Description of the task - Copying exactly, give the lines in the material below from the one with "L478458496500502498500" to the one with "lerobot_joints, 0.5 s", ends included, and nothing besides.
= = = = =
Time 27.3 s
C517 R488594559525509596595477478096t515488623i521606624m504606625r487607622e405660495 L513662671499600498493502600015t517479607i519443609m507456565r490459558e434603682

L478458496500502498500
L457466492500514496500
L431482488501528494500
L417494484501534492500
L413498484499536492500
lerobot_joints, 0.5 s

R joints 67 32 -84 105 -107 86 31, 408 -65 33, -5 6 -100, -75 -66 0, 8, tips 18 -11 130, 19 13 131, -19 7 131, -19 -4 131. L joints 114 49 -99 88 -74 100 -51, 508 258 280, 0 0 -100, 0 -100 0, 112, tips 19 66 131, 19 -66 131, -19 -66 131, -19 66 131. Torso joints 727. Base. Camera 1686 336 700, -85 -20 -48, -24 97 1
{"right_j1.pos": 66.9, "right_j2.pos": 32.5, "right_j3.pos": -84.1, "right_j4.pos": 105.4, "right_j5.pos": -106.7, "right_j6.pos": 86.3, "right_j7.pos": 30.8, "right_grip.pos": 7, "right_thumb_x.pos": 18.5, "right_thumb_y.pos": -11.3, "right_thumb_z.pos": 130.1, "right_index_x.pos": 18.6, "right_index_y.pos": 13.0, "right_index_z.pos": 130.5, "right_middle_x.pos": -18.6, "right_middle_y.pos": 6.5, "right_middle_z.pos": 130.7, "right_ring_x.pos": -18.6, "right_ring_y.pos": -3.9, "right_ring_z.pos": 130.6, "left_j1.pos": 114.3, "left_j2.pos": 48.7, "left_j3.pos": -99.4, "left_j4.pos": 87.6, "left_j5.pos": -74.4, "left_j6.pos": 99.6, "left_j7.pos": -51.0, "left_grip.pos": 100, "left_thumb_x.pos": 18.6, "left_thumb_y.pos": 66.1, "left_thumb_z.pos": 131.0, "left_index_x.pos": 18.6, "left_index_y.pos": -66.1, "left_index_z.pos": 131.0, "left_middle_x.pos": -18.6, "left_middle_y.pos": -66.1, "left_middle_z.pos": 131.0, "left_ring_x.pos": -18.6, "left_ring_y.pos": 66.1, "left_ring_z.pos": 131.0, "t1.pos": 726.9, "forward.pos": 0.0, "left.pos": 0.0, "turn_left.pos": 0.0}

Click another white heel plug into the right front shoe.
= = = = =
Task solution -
L478458496500502498500
L457466492500514496500
L431482488501528494500
L417494484501534492500
L413498484499536492500
lerobot_joints, 0.5 s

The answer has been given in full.